The work of Antoinette de Jong (1964, NL) and Robert Knoth (1963, NL) is characterized by an autonomous, modern approach with a focus on long-term documentaries that attempt to uncover the complexity of various socioeconomic or political topics and their impact on the lives of “ordinary” individuals. In the resulting work, Knoth and de Jong seek ways to merge the hyperrealism of documentary with the abstract qualities of art and literature.

 

For two decades, De Jong and Knoth have covered numerous conflicts through background stories and reportages for various international media. Their projects have been exhibited worldwide; they have published a number of books and received awards from World Press Photo and the Deutscher Fotobuchpreis. They are currently working on Tree and Soil (launch 2016), a photography and video series of Japanese landscapes taken in the Fukushima region to explore the relationship between people and nature. 

 

 

The Warsaw edition of Photomonth is part of the group exhibition A New Display: Visual Storytelling at a Crossroads, specially prepared for the festival by Dutch curator Iris Sikking. This exhibition will be presented in Krakow from mid-May to mid-June as part of the main festival program.
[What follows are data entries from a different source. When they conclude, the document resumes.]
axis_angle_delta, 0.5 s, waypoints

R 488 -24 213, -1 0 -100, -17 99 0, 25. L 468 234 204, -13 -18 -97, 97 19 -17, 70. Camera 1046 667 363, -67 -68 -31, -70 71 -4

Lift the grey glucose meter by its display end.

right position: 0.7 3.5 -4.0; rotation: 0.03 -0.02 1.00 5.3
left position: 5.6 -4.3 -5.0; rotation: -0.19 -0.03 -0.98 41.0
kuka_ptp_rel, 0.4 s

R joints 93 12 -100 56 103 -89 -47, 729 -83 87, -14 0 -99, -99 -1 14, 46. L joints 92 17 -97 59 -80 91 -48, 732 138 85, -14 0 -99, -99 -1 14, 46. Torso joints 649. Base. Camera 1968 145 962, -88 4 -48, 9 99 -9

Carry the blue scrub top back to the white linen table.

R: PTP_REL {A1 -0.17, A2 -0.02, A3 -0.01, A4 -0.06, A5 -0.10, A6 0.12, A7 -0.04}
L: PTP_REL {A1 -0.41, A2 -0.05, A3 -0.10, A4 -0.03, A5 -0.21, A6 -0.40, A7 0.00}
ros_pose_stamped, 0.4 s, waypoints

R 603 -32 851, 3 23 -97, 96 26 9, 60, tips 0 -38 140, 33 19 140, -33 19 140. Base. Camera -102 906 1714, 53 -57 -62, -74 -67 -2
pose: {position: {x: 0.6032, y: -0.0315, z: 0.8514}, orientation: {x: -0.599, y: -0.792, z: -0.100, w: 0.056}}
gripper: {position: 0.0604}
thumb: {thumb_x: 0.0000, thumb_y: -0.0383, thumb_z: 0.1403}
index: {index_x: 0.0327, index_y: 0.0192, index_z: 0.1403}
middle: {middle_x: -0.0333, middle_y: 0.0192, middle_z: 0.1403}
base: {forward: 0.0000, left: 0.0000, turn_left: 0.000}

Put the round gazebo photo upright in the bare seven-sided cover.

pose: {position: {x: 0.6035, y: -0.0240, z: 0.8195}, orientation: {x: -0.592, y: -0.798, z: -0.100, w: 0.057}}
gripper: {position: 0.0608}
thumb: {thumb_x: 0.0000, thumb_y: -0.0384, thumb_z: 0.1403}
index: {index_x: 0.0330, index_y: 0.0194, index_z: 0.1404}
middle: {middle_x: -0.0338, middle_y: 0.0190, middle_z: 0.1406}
It is made up of projects made by artists seeking their own ways of telling global stories in the era of media crisis and the overproduction of visual information. Apart from the traditional medium of photography, they use video materials, projections, radio recordings, and press clippings.

 

The Poppy: Trails of Afghan Heroinexhibition is an enhanced, four-channel multimedia projection that will be available for viewing in the imposing interiors of the Dom Słowa Polskiego at 11 Miedziana Street in Warsaw from April 24 to May 3, 2016. The opening will take place on April 23 at 4 p.m. Entrance free.

 

After the opening, at 6:30 p.m. in the Studio bar, a meeting is planned with the project creators and the curator of the main program of Krakow Photomonth 2016, Lars Willumeit.

 

 

Poppy: Trails of Afghan Heroin

Robert Knoth and Antoinette de Jong

Curator: Iris Sikking

Dom Słowa Polskiego

ul. Miedziana 11, Warsaw

April 24–May 3, 2016, Monday-Sunday 1–7 p.m.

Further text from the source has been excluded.